Over half of all shark and ray species are “threatened or near threatened” according to new estimates

Lost at sea
with Nick Dulvy, Simon Fraser University

Over half of all shark and ray species are "threatened or near threatened" according to new estimates, with species most affected being those that are large and live in shallow water, easily accessed by fisheries. The state of the world's Threatened sharks and raysoceans and what lies beneath the surface is relatively unknown, as Nick Dulvy reveals...

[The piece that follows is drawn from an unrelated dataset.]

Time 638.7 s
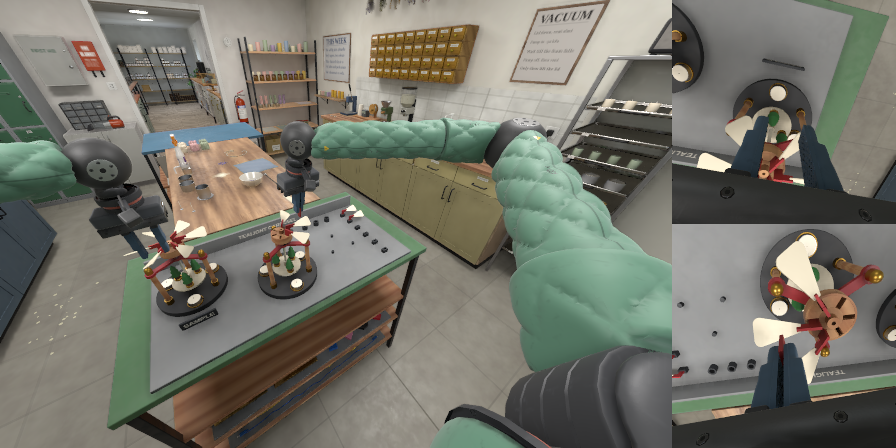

Nick - For the last fifty years, our activities and our quest for food have eroded a lot of the biodiversity on the face of the planet. And growing up throughout this, I often wondered what was happening underneath the water's surface. And indeed for 20 years now, we've become increasingly concerned about how much we're taking from the oceans. Catches are rarely recorded. Even when they are recorded, they're not recorded in sufficient detail for us to know how much of each species is being taken. The next problem is, we might have some insight in to what is being taken from the ocean. The challenge is to figure out what's left in the ocean and are those populations viable.

Chris - So how in this study have you sought to try to understand what the real picture is?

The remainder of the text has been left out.